Some APIs want data POSTed to them. There are two forms of this.

Inline

curl -v -d "some=data" "http://blah.com/cool/api"

From File

curl -v -d @filename "http://blah.com/cool/api"

In either case, cURL defaults the content-type to the ubiquitous “application/x-www-form-urlencoded”. While this is often the correct thing to do, by default, there are a couple of things to keep in mind: one, this assumes that the data you’re inlining, or that is in your file, is indeed formatted as such (e.g. key=value pairs). two, when the API you’re working with does NOT want data in this format, you need to explicitly override the content-type header like so.

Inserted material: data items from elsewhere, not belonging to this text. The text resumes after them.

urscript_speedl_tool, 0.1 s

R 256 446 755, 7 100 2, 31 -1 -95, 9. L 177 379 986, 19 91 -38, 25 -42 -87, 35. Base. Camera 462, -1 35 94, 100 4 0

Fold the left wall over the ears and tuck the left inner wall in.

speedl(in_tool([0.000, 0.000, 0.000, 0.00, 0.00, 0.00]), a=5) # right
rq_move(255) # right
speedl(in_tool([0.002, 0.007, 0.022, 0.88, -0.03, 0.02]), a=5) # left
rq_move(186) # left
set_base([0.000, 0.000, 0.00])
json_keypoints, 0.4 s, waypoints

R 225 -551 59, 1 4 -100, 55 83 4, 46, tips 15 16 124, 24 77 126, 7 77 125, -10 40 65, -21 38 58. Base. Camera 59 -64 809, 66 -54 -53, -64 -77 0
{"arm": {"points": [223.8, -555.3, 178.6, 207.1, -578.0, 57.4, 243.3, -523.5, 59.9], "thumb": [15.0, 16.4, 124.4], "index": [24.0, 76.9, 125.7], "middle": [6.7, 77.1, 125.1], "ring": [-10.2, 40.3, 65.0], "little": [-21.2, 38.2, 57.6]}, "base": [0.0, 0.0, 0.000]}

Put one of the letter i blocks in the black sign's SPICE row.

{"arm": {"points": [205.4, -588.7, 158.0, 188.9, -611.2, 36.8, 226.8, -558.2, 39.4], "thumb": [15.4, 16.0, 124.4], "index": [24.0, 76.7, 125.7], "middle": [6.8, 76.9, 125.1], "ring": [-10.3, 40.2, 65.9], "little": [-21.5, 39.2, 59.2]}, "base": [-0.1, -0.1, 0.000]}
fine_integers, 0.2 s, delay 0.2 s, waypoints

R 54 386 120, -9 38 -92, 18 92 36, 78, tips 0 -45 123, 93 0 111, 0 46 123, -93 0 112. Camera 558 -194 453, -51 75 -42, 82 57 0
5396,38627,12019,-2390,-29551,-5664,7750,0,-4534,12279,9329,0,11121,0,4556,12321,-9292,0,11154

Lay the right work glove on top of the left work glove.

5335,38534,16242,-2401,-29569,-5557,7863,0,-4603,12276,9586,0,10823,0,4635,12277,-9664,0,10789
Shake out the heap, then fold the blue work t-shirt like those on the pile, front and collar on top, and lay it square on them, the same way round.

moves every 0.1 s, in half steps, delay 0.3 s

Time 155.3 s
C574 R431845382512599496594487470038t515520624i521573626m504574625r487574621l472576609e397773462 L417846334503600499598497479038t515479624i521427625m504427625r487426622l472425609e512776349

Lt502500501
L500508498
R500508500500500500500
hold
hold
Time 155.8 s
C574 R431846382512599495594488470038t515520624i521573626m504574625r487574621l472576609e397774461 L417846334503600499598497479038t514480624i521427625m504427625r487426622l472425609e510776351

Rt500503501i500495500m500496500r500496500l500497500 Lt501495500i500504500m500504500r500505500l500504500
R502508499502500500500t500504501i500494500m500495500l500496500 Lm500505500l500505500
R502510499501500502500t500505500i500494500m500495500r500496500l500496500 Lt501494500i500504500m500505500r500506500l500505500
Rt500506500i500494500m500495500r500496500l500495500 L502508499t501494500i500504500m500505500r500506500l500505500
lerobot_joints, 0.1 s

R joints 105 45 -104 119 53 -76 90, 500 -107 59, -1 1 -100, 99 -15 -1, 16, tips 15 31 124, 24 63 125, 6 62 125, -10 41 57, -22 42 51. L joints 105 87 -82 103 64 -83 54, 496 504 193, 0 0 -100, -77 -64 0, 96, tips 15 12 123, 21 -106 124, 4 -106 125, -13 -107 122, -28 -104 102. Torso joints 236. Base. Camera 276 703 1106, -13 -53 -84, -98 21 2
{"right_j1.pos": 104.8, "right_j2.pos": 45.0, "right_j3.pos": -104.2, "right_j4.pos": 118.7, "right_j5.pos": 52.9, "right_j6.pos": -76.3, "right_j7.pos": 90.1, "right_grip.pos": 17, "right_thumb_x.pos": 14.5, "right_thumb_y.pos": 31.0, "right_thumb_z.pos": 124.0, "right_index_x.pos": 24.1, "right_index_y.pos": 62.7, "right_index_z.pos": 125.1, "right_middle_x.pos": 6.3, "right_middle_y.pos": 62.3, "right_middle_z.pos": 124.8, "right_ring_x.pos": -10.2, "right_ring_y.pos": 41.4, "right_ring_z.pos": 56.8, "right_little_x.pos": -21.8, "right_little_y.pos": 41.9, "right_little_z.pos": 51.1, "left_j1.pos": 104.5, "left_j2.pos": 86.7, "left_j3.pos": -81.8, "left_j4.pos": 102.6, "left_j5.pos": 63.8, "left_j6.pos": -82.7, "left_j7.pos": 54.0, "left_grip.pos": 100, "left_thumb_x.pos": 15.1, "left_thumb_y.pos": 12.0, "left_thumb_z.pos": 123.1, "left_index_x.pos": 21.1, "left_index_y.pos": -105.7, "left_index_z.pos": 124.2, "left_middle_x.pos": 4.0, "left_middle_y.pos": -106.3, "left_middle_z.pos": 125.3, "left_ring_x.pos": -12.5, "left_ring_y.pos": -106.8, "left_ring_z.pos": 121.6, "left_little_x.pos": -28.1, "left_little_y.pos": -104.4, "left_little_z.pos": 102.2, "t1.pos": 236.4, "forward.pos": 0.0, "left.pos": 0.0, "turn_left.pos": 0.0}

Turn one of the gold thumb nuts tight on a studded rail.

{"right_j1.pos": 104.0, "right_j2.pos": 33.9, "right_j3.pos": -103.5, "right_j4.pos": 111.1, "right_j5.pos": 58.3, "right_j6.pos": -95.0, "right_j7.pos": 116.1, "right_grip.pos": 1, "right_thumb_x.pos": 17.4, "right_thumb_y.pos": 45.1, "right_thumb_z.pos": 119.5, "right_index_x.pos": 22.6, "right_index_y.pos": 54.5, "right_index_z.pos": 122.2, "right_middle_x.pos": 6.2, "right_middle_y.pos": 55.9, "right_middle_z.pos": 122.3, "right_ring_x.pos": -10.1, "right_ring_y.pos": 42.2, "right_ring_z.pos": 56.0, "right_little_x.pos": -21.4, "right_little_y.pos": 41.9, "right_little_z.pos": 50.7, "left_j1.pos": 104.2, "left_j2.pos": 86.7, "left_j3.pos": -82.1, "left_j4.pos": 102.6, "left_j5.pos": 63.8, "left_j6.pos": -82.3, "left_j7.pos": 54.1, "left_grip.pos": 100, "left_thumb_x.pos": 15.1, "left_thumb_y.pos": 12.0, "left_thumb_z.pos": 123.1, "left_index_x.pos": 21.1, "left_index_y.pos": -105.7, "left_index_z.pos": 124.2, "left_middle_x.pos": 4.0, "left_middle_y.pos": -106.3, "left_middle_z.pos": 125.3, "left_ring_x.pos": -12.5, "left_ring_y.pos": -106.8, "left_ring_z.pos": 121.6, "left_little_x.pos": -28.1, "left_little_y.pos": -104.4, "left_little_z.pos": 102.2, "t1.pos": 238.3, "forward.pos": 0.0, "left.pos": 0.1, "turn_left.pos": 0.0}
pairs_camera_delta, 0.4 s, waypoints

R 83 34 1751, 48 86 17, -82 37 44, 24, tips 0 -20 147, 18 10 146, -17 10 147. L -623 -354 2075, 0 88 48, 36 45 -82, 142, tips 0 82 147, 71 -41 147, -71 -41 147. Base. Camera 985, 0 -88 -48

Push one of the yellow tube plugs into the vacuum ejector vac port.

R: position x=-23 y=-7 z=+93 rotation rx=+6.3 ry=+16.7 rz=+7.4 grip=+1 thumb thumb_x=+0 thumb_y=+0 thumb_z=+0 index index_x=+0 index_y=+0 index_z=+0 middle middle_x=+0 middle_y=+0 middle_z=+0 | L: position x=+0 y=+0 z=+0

curl -v -d "someotherkindofdata" "http://blah.com/cool/api" --header "Content-Type: foo"

Authentication

Passing HTTP-basic authentication credentials along is easy.

curl -v -uUSERNAME[:PASSWORD] "http://blah.com/cool/api"

You can inline the password, but keep in mind your password will be cached in your shell history logs.

Show Me Everything

You’ll notice I’m using the “-v” option on all of my requests. “-v” allows me to see all the HTTP-level interaction (method, headers, etc), with the exception of a request POST body, which is crucial for debugging interaction issues. You’ll also need to use “-v” to watch streaming data fly by.

Crossing the Streams (cURL + tidy)

Most web services these days spew XML formatted data, and it is often not whitespace formatted such that a human can read it easily. Enter tidy. If you pipe your cURL output to tidy, all of life’s problems will melt away like a fallen ice-cream scoop on a hot summer sidewalk.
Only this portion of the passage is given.